An ancient butler with stooped shoulders answered the door wearing a dark suit and bow tie. "I'm Harry Mathison," he told him. "I'd like to see Mrs. Stanhope if she's at home."

His shaggy white brows shot up over widened brown eyes when Harry gave his name, but he recovered his composure and stepped back into a cavernous, gloomy foyer with a green slate floor. "I will see if Mrs. Stanhope will see you. You may wait there," he added, gesturing to a straight-backed, uncomfortable-looking antique chair positioned beside a drum table at the left end of the foyer.

Harry sat down, feeling a little like a supplicant in the stifling, unwelcoming formality of the foyer, and he had a hunch that unexpected guests were intended to feel this way.
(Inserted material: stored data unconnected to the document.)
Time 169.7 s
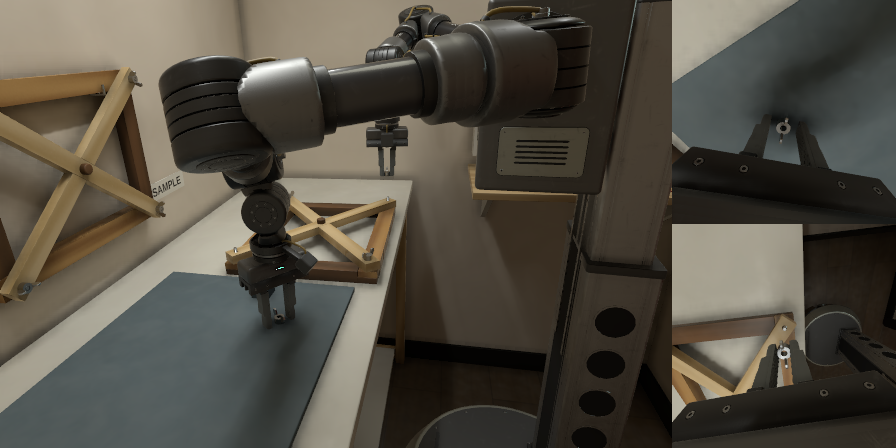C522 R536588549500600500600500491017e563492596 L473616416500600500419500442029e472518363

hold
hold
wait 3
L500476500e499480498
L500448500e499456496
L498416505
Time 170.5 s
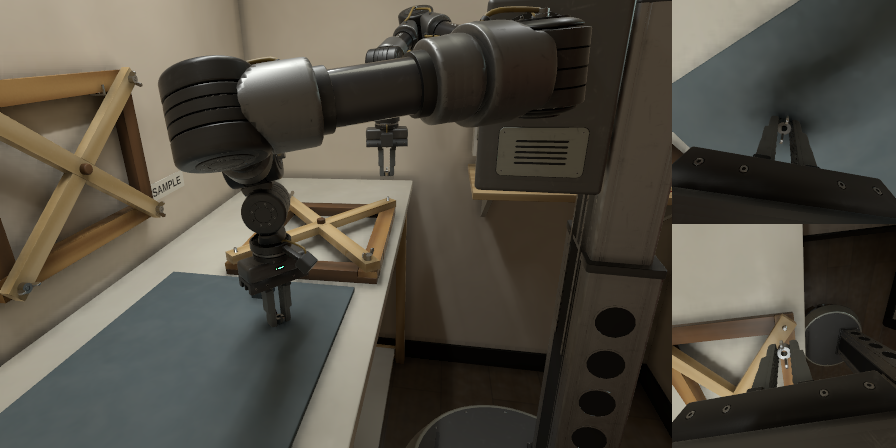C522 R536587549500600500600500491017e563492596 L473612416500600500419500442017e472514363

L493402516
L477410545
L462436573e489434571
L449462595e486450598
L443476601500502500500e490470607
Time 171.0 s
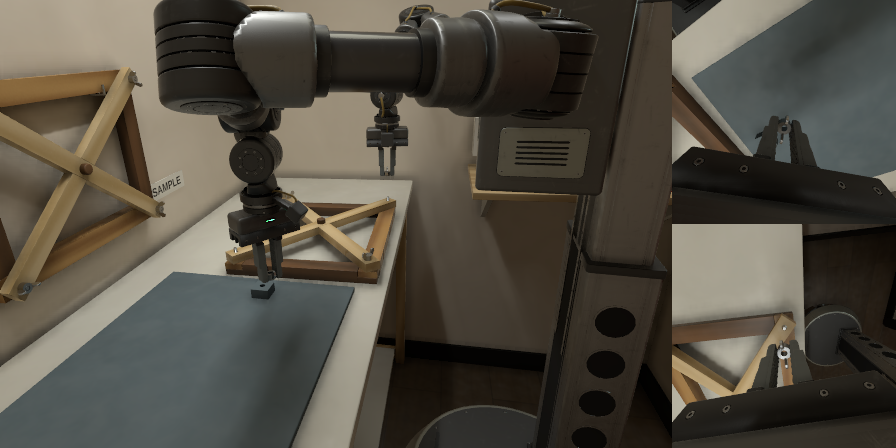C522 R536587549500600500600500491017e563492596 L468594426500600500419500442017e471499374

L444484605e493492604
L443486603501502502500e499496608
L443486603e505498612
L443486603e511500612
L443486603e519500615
Concentrating on what he needed to say, he gazed at a German landscape hanging in an ornate dark frame on the opposite wall, then he turned nervously when the butler shuffled into the foyer.

"Madam will spare you exactly five minutes," he announced.

Refusing to be daunted by that unpromising beginning, Harry followed him down a wide hall and then passed in front of him as he opened a door and gestured Harry into a large room with a fire burning in a massive stone fireplace and an Oriental carpet spread across a polished dark wood floor. A pair of high-backed chairs upholstered in a faded tapestry were positioned facing the fireplace, and since no one was sitting on the sofa or any of the other furniture in the room, Harry erroneously assumed he was alone. He wandered over to a table covered with silver-framed photographs, intending to study the faces of what he presumed were Zayn's relatives and ancestors, then he saw that the wall on the left was covered with large portraits. With a fascinated smile, he started toward them, realizing that Zayn hadn't exaggerated—there was a startling resemblance between himself and many of the Stanhope men. Behind him a sharp voice snapped, "You've just wasted one of your five minutes, Mr. Mathison."